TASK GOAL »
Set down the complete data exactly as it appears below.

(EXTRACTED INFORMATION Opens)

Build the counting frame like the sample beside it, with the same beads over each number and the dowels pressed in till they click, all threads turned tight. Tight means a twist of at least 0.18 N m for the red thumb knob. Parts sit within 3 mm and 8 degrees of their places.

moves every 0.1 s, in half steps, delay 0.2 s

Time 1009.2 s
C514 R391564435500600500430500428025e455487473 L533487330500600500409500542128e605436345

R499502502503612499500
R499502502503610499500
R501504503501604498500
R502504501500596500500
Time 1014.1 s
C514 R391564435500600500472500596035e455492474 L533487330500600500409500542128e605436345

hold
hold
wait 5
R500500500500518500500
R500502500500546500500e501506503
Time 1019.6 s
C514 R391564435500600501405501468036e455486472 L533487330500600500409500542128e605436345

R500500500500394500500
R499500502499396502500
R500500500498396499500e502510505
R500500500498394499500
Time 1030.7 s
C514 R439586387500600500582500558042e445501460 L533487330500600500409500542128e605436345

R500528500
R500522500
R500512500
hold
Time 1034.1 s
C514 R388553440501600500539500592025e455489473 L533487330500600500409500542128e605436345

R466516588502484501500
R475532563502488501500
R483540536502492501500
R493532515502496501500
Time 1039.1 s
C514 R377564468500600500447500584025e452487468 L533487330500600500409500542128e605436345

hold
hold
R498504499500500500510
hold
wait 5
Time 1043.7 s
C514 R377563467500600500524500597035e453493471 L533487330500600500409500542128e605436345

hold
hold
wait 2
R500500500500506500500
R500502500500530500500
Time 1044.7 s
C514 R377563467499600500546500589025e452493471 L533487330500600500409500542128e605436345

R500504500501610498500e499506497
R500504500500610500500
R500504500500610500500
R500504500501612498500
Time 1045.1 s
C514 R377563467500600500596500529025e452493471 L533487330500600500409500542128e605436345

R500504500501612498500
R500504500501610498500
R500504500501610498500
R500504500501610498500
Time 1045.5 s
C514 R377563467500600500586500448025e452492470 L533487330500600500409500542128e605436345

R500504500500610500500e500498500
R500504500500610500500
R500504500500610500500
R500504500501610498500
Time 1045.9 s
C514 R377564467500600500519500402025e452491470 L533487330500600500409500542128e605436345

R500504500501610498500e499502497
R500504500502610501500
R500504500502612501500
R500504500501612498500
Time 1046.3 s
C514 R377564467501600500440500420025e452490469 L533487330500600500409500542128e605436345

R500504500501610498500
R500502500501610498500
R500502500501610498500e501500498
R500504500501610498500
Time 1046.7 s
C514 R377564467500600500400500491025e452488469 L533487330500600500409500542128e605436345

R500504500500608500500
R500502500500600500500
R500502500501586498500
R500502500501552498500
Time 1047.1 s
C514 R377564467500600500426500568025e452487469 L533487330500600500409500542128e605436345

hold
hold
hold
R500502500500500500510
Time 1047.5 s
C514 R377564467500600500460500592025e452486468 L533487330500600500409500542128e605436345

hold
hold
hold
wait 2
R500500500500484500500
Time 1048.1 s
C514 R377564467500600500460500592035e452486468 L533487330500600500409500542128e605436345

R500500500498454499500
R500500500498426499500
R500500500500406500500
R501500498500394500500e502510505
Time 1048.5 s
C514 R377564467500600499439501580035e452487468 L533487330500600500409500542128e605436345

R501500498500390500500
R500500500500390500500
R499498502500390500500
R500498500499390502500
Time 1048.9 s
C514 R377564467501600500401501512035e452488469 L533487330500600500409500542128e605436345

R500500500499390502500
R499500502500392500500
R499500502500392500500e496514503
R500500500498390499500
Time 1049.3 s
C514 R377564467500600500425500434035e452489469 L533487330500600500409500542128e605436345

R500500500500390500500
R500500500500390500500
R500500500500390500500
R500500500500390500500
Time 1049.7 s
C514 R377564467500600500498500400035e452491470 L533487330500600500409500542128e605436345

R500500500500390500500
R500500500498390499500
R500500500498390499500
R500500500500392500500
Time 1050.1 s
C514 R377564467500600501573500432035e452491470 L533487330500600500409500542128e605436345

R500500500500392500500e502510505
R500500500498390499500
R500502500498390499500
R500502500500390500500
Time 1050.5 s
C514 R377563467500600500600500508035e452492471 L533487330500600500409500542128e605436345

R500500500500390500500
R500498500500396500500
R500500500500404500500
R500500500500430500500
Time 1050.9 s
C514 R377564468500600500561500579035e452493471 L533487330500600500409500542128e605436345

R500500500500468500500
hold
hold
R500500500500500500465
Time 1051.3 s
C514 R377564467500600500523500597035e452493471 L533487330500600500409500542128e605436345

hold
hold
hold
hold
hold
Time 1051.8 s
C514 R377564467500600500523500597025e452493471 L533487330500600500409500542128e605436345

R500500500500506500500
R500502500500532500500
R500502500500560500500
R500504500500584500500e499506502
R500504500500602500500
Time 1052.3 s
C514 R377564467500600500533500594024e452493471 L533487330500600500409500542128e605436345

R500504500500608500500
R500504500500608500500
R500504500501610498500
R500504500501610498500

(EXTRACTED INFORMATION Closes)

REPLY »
Build the counting frame like the sample beside it, with the same beads over each number and the dowels pressed in till they click, all threads turned tight. Tight means a twist of at least 0.18 N m for the red thumb knob. Parts sit within 3 mm and 8 degrees of their places.

moves every 0.1 s, in half steps, delay 0.2 s

Time 1009.2 s
C514 R391564435500600500430500428025e455487473 L533487330500600500409500542128e605436345

R499502502503612499500
R499502502503610499500
R501504503501604498500
R502504501500596500500
Time 1014.1 s
C514 R391564435500600500472500596035e455492474 L533487330500600500409500542128e605436345

hold
hold
wait 5
R500500500500518500500
R500502500500546500500e501506503
Time 1019.6 s
C514 R391564435500600501405501468036e455486472 L533487330500600500409500542128e605436345

R500500500500394500500
R499500502499396502500
R500500500498396499500e502510505
R500500500498394499500
Time 1030.7 s
C514 R439586387500600500582500558042e445501460 L533487330500600500409500542128e605436345

R500528500
R500522500
R500512500
hold
Time 1034.1 s
C514 R388553440501600500539500592025e455489473 L533487330500600500409500542128e605436345

R466516588502484501500
R475532563502488501500
R483540536502492501500
R493532515502496501500
Time 1039.1 s
C514 R377564468500600500447500584025e452487468 L533487330500600500409500542128e605436345

hold
hold
R498504499500500500510
hold
wait 5
Time 1043.7 s
C514 R377563467500600500524500597035e453493471 L533487330500600500409500542128e605436345

hold
hold
wait 2
R500500500500506500500
R500502500500530500500
Time 1044.7 s
C514 R377563467499600500546500589025e452493471 L533487330500600500409500542128e605436345

R500504500501610498500e499506497
R500504500500610500500
R500504500500610500500
R500504500501612498500
Time 1045.1 s
C514 R377563467500600500596500529025e452493471 L533487330500600500409500542128e605436345

R500504500501612498500
R500504500501610498500
R500504500501610498500
R500504500501610498500
Time 1045.5 s
C514 R377563467500600500586500448025e452492470 L533487330500600500409500542128e605436345

R500504500500610500500e500498500
R500504500500610500500
R500504500500610500500
R500504500501610498500
Time 1045.9 s
C514 R377564467500600500519500402025e452491470 L533487330500600500409500542128e605436345

R500504500501610498500e499502497
R500504500502610501500
R500504500502612501500
R500504500501612498500
Time 1046.3 s
C514 R377564467501600500440500420025e452490469 L533487330500600500409500542128e605436345

R500504500501610498500
R500502500501610498500
R500502500501610498500e501500498
R500504500501610498500
Time 1046.7 s
C514 R377564467500600500400500491025e452488469 L533487330500600500409500542128e605436345

R500504500500608500500
R500502500500600500500
R500502500501586498500
R500502500501552498500
Time 1047.1 s
C514 R377564467500600500426500568025e452487469 L533487330500600500409500542128e605436345

hold
hold
hold
R500502500500500500510
Time 1047.5 s
C514 R377564467500600500460500592025e452486468 L533487330500600500409500542128e605436345

hold
hold
hold
wait 2
R500500500500484500500
Time 1048.1 s
C514 R377564467500600500460500592035e452486468 L533487330500600500409500542128e605436345

R500500500498454499500
R500500500498426499500
R500500500500406500500
R501500498500394500500e502510505
Time 1048.5 s
C514 R377564467500600499439501580035e452487468 L533487330500600500409500542128e605436345

R501500498500390500500
R500500500500390500500
R499498502500390500500
R500498500499390502500
Time 1048.9 s
C514 R377564467501600500401501512035e452488469 L533487330500600500409500542128e605436345

R500500500499390502500
R499500502500392500500
R499500502500392500500e496514503
R500500500498390499500
Time 1049.3 s
C514 R377564467500600500425500434035e452489469 L533487330500600500409500542128e605436345

R500500500500390500500
R500500500500390500500
R500500500500390500500
R500500500500390500500
Time 1049.7 s
C514 R377564467500600500498500400035e452491470 L533487330500600500409500542128e605436345

R500500500500390500500
R500500500498390499500
R500500500498390499500
R500500500500392500500
Time 1050.1 s
C514 R377564467500600501573500432035e452491470 L533487330500600500409500542128e605436345

R500500500500392500500e502510505
R500500500498390499500
R500502500498390499500
R500502500500390500500
Time 1050.5 s
C514 R377563467500600500600500508035e452492471 L533487330500600500409500542128e605436345

R500500500500390500500
R500498500500396500500
R500500500500404500500
R500500500500430500500
Time 1050.9 s
C514 R377564468500600500561500579035e452493471 L533487330500600500409500542128e605436345

R500500500500468500500
hold
hold
R500500500500500500465
Time 1051.3 s
C514 R377564467500600500523500597035e452493471 L533487330500600500409500542128e605436345

hold
hold
hold
hold
hold
Time 1051.8 s
C514 R377564467500600500523500597025e452493471 L533487330500600500409500542128e605436345

R500500500500506500500
R500502500500532500500
R500502500500560500500
R500504500500584500500e499506502
R500504500500602500500
Time 1052.3 s
C514 R377564467500600500533500594024e452493471 L533487330500600500409500542128e605436345

R500504500500608500500
R500504500500608500500
R500504500501610498500
R500504500501610498500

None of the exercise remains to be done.